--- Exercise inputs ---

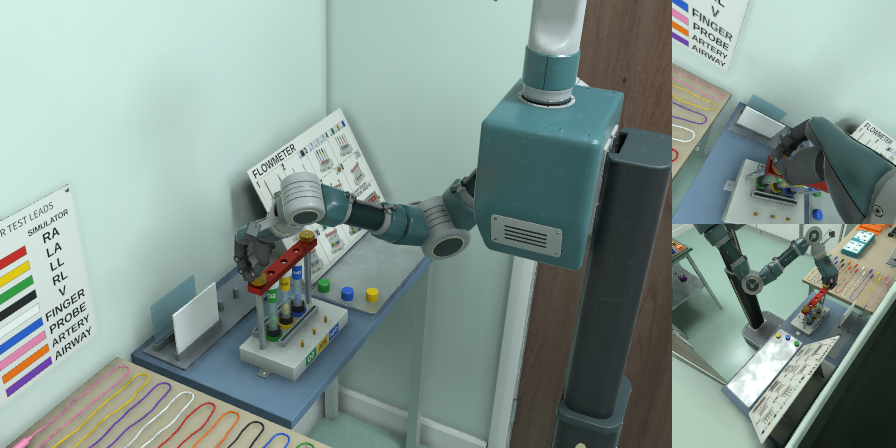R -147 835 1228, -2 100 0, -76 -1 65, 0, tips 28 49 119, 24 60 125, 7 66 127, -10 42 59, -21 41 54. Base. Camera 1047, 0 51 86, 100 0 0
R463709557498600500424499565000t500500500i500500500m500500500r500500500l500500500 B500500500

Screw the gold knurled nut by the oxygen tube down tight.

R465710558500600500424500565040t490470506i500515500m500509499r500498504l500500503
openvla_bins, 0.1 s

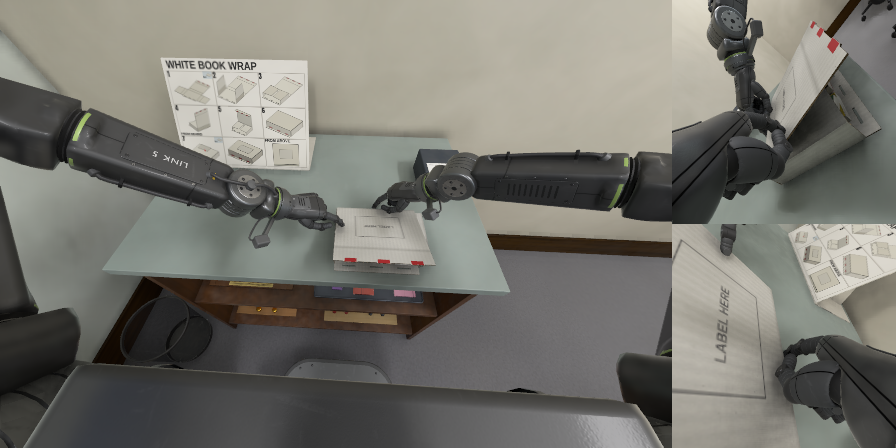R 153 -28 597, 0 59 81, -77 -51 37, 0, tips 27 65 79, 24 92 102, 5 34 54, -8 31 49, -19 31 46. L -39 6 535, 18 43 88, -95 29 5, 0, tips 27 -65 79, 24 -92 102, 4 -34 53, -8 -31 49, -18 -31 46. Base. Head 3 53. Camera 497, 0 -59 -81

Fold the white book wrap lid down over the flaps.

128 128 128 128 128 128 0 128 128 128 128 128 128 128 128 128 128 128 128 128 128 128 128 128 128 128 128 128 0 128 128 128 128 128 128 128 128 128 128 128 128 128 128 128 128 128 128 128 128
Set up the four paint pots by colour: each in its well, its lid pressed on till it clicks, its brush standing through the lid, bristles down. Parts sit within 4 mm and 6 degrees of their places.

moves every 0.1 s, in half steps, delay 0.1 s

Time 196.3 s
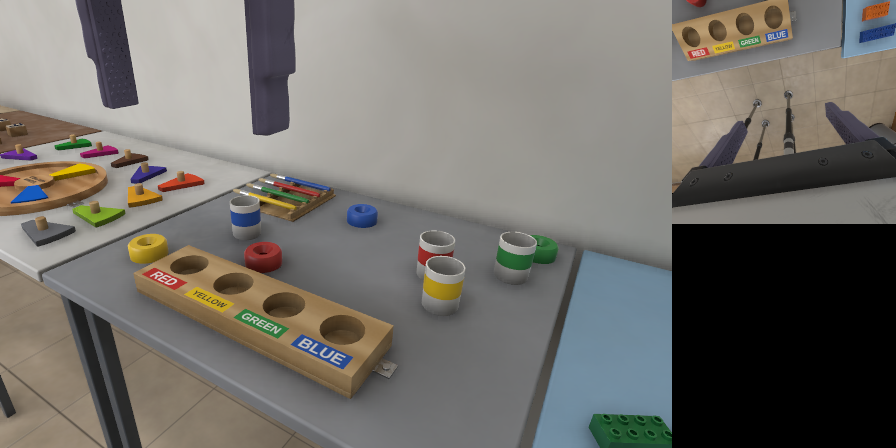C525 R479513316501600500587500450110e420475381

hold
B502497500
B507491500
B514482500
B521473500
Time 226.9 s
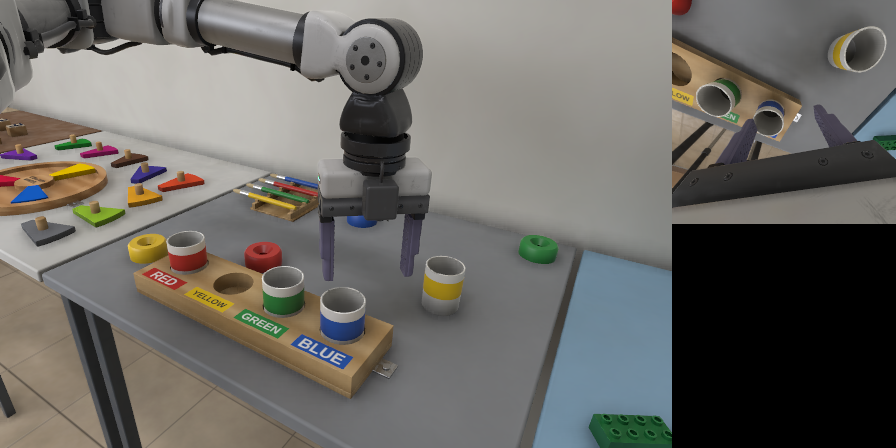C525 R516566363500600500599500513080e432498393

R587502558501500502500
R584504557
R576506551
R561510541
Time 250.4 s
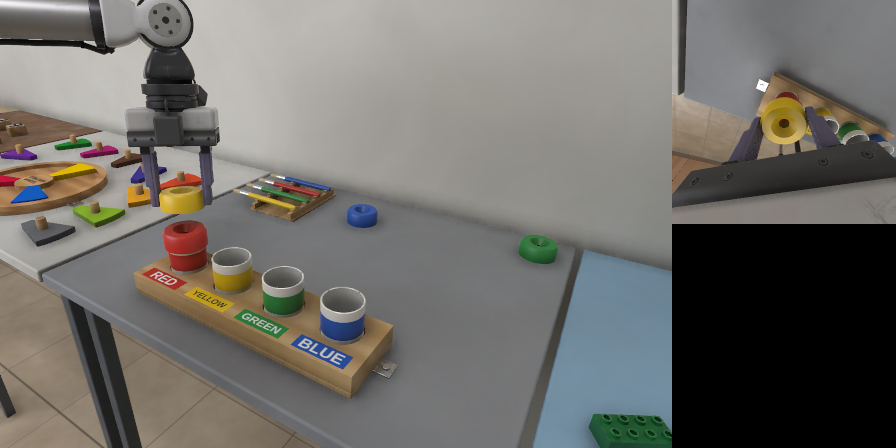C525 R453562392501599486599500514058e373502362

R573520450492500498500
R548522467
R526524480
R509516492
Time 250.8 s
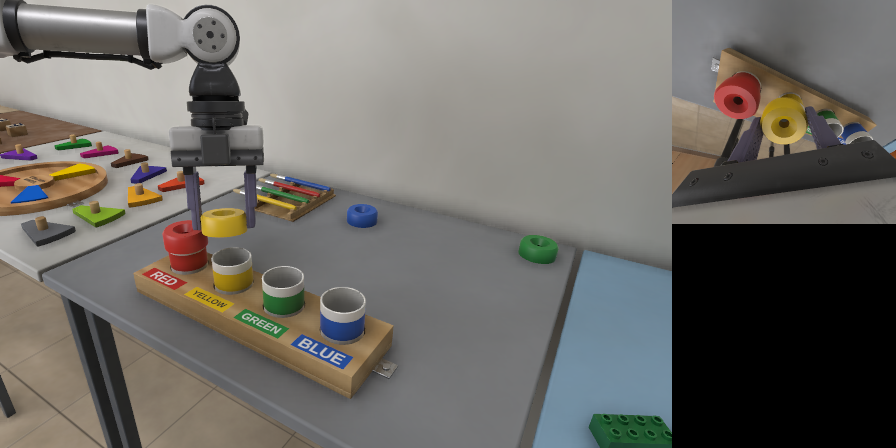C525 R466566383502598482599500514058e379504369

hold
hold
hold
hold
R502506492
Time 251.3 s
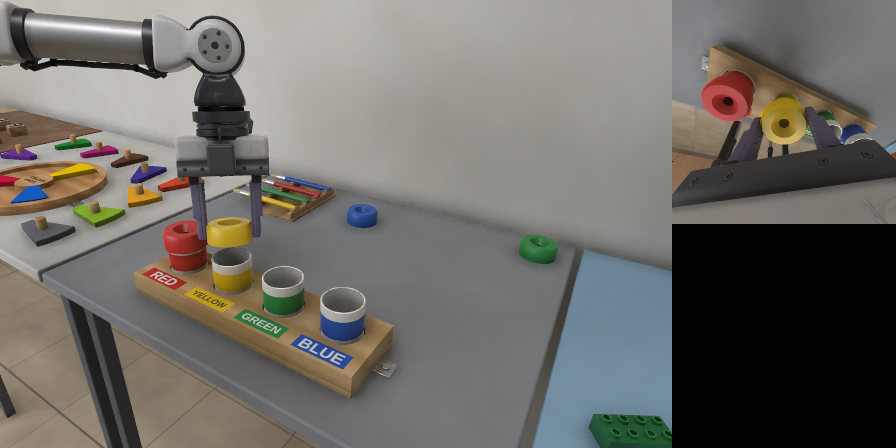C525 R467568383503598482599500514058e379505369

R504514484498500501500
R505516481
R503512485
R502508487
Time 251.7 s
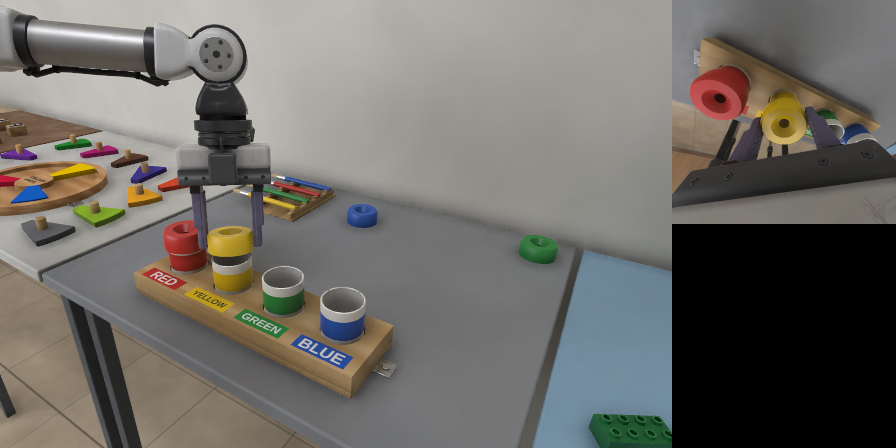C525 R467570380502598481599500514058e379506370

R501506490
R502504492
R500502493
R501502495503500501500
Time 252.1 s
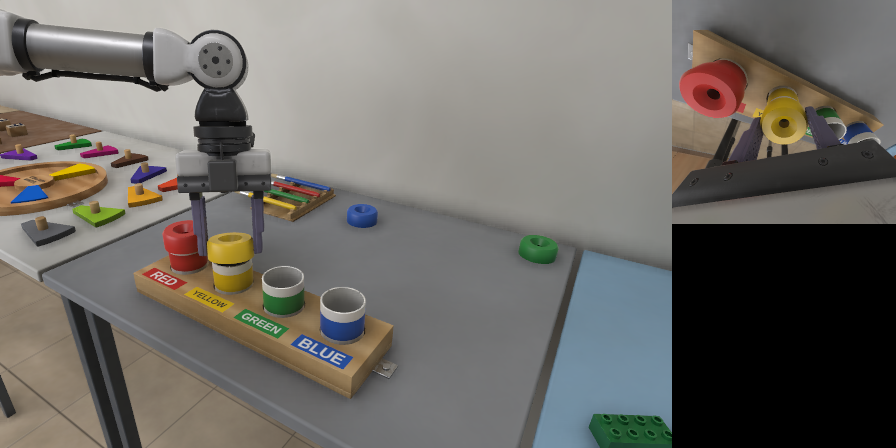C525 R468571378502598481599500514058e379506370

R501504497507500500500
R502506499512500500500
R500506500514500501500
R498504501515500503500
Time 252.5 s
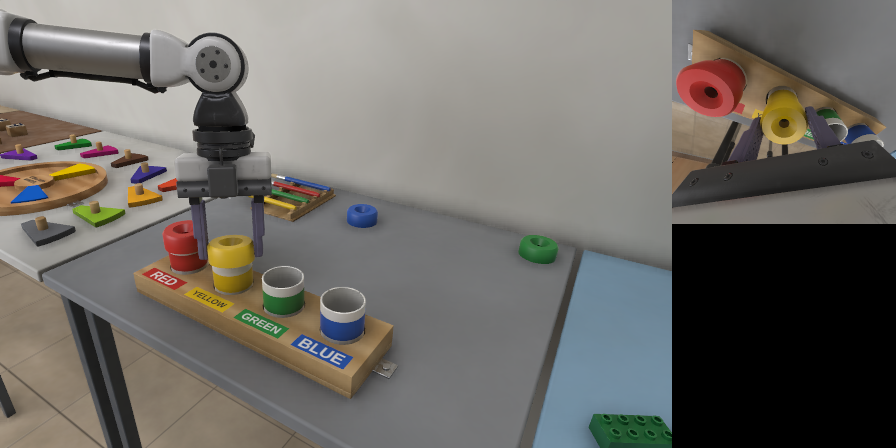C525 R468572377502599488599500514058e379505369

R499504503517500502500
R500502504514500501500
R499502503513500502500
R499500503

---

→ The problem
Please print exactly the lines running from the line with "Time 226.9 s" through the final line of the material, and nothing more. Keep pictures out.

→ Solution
Time 226.9 s
C525 R516566363500600500599500513080e432498393

R587502558501500502500
R584504557
R576506551
R561510541
Time 250.4 s
C525 R453562392501599486599500514058e373502362

R573520450492500498500
R548522467
R526524480
R509516492
Time 250.8 s
C525 R466566383502598482599500514058e379504369

hold
hold
hold
hold
R502506492
Time 251.3 s
C525 R467568383503598482599500514058e379505369

R504514484498500501500
R505516481
R503512485
R502508487
Time 251.7 s
C525 R467570380502598481599500514058e379506370

R501506490
R502504492
R500502493
R501502495503500501500
Time 252.1 s
C525 R468571378502598481599500514058e379506370

R501504497507500500500
R502506499512500500500
R500506500514500501500
R498504501515500503500
Time 252.5 s
C525 R468572377502599488599500514058e379505369

R499504503517500502500
R500502504514500501500
R499502503513500502500
R499500503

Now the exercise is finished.